As the person responsible for family law policy development, Kim Newsham, senior Crown counsel with Saskatchewan’s Family Justice Services, is trying to recruit more lawyers in the province to offer such services. A former Crown counsel, she says she is fascinated by what the new model can do for Saskatchewanians.
“I used to be in private practice and I remember how frustrating traditional practice can be, because the whole of the success or failure of a file usually rests completely on the lawyer’s shoulders.” Unbundling and legal coaching, she says, is a “far more client-responsible and client-invested kind of practice.”

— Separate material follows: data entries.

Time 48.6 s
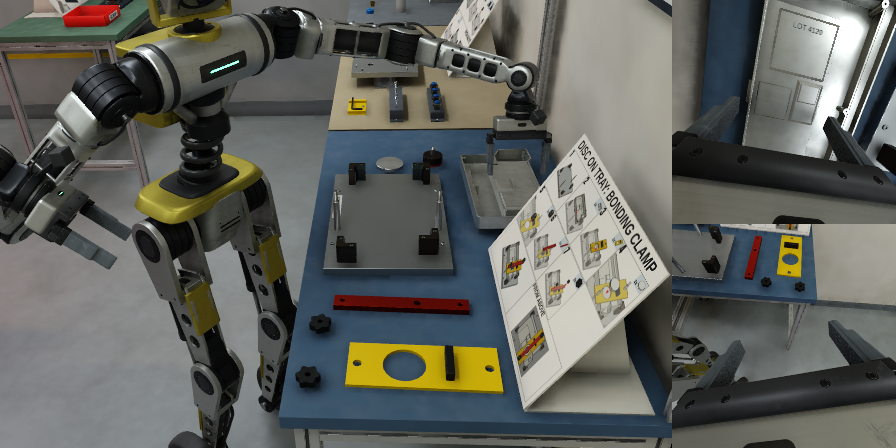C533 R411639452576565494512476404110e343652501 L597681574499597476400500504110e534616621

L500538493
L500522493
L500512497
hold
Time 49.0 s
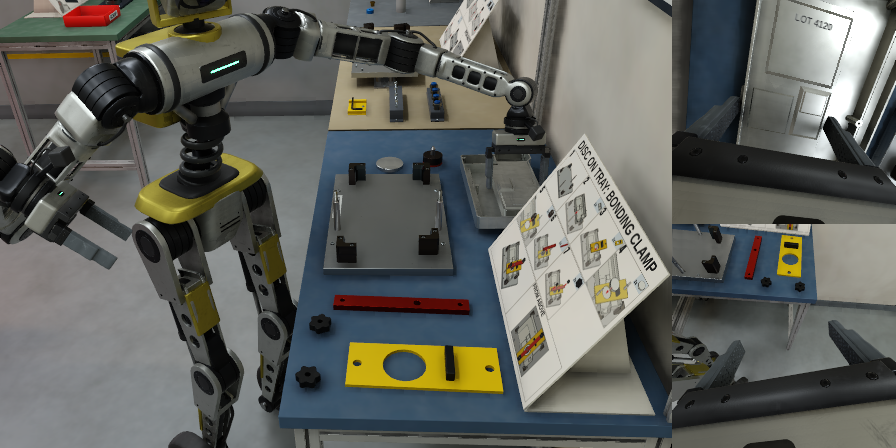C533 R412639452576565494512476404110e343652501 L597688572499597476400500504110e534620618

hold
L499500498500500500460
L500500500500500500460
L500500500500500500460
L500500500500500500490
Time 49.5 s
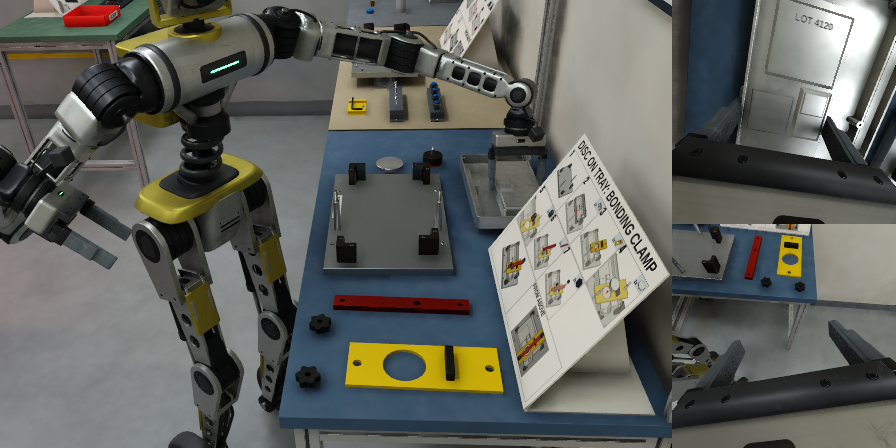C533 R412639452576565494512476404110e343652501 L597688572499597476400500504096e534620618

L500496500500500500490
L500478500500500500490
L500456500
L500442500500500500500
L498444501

If lawyers are worried this new model might siphon off some of their potential billing hours, Newsham disagrees. A recent national study of family law lawyers found that the estimated average clients paid for legal services for low-conflict disputes was $12,395 excluding disbursements. But in the Boyd study, Newsham points out, 78.2 per cent of Albertans who used coaching and unbundling paid less than $1,000 for legal help.
“In our minds,” says Newsham, that affordability factor “will actually encourage people to go see lawyers more often.”